One limitation of this work is that we studied only one protein:protein complex, and it is possible that other types of sampling problems are present in other protein:protein complexes. From our focused experiments, we cannot extrapolate how common the barnase:barstar sampling issues are for other protein:protein complexes, though it seems likely that the issues observed here are sufficiently fundamental in origin to be present in other complexes. It is worth remarking that the uniquely strong electrostatic nature of the barnase:barstar interface may exacerbate sampling challenges compared to other PPIs with less electrostatically-driven binding. The barnase:barstar interface involves 14 hydrogen bonds, more than the average protein:protein complex [75]. Of the 14 hydrogen bonds, most involve at least one charged residue, which is also atypical for protein:protein complexes [75]. Further work will be necessary to determine the extent to which the sampling problems observed in barnase:barstar are similar to those in other protein:protein systems and identify other mechanisms by which sampling problems could manifest.

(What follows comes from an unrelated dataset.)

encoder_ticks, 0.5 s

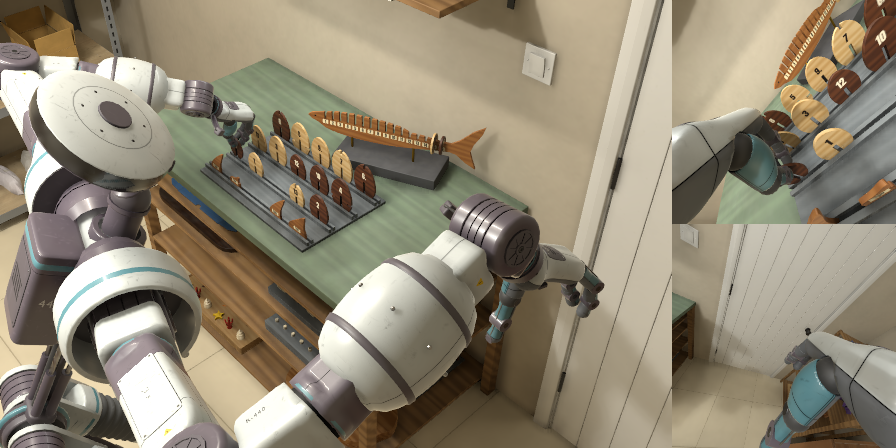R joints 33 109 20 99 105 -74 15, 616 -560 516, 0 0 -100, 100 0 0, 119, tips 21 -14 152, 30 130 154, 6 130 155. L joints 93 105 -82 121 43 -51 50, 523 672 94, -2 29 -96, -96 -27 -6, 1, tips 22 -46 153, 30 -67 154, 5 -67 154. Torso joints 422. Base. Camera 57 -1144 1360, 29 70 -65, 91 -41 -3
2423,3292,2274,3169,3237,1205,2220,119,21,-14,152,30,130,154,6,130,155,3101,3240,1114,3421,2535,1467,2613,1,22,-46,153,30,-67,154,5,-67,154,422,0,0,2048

Another caveat of this work is that the degrees of freedom explored in this analysis are not exhaustive; other, more complex collective variables (e.g., identified by time-lagged independent component analysis (TICA) [81, 82]) may correlate with even more highly than those explored here. Nevertheless, our scan of simple degrees of freedom reveals specific slow degrees of freedom (sidechain torsions, interfacial contacts, or nearby waters) likely implicated in slow ΔGcomplex convergence. Moreover, we found that the degrees of freedom causing poor sampling are highly dependent on the mutation. This analysis serves as an example approach for diagnosing sampling problems in other protein:protein complexes. In the next section, we explore approaches for ameliorating the sampling challenges.

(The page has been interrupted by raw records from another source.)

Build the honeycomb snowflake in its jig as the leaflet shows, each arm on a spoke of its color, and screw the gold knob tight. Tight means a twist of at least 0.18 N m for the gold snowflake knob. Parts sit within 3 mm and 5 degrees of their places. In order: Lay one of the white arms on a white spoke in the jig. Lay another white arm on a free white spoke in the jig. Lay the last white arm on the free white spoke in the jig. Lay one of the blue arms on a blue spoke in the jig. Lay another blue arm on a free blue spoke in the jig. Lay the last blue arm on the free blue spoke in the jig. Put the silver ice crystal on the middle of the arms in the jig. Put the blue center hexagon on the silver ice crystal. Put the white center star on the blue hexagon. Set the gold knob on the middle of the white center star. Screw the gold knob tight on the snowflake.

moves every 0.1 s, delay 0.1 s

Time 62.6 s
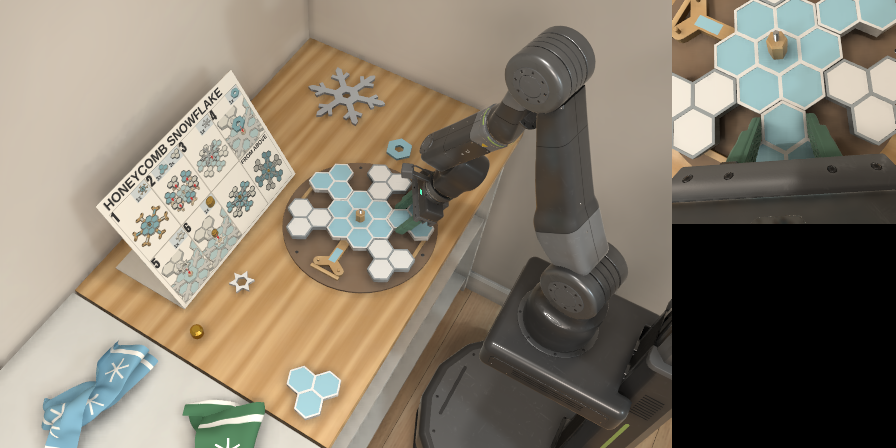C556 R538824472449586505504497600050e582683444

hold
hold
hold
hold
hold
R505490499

3. Given sufficient simulation time, AREX and AREST can provide converged and accurate ΔΔGbinding predictions
We explore two potential solutions for overcoming the observed sampling challenges: (1) running much longer simulations with the same sampling strategy (AREX) with the goal of exceeding the relevant slow correlation times to enable convergence, and (2) using an enhanced sampling strategy that aims to reduce the correlation times to shorter timescales. For (2), we consider the addition of solute tempering to alchemical replica exchange (AREST). We explore the extent to which each approach improves convergence for the complex phase simulations of all barnase:barstar mutations, with a special focus on A42T and R87A.

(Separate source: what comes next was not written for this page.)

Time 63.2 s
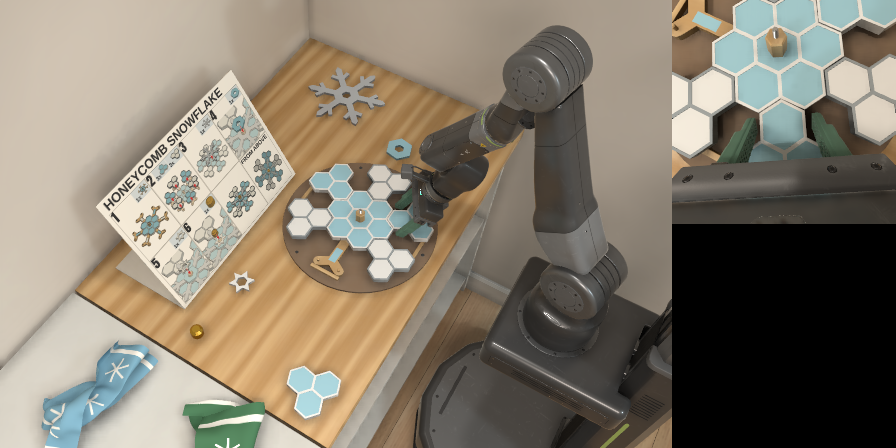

3.1. Significantly longer (50 ns/replica) complex phase AREX simulations yield improved ΔGcomplex convergence and adequate sampling of slow conformational degrees of freedom
We first demonstrate that running longer (50 ns/replica) complex phase AREX simulations improves barnase:barstar ΔΔGbinding predictions. We found that the accuracy of the predictions improved: the RMSE decreased from 2.49 (95% Cl: [1.32, 3.74]) kcal/mol with 10 ns/replica AREX to 1.61 (95% Cl: [1.12, 2.11]) kcal/mol with 50 ns/replica AREX (Figure 6D). Moreover, with 50 ns/replica AREX simulations, 86% (24/28) of predictions are close to experiment and all mutations have the correct sign (Figure 6D, Supplementary Figure 6C). We also found that the internal consistency improved: the RMSE decreased from 3.07 (95% Cl: [0.89, 4.76]) kcal/mol for 10 ns/replica AREX to 0.89 (95% Cl: [0.25, 1.43]) kcal/mol for 50 ns/replica AREX (Figure 6C). Finally, we found that with 50 ns/replica AREX simulations, the convergence of ΔGcomplex improved significantly, such that 100% (28/28) of mutations have converged (Supplementary Figure 11B). We then confirmed that the improved convergence for A42T and R87A is a result of more thorough sampling of the likely slowest degrees of freedom associated with each mutation. Examination of representative time series shows that between 10–50 ns, the slow degrees of freedom are sampled more comprehensively than with only 10 ns (Figure 4B, F).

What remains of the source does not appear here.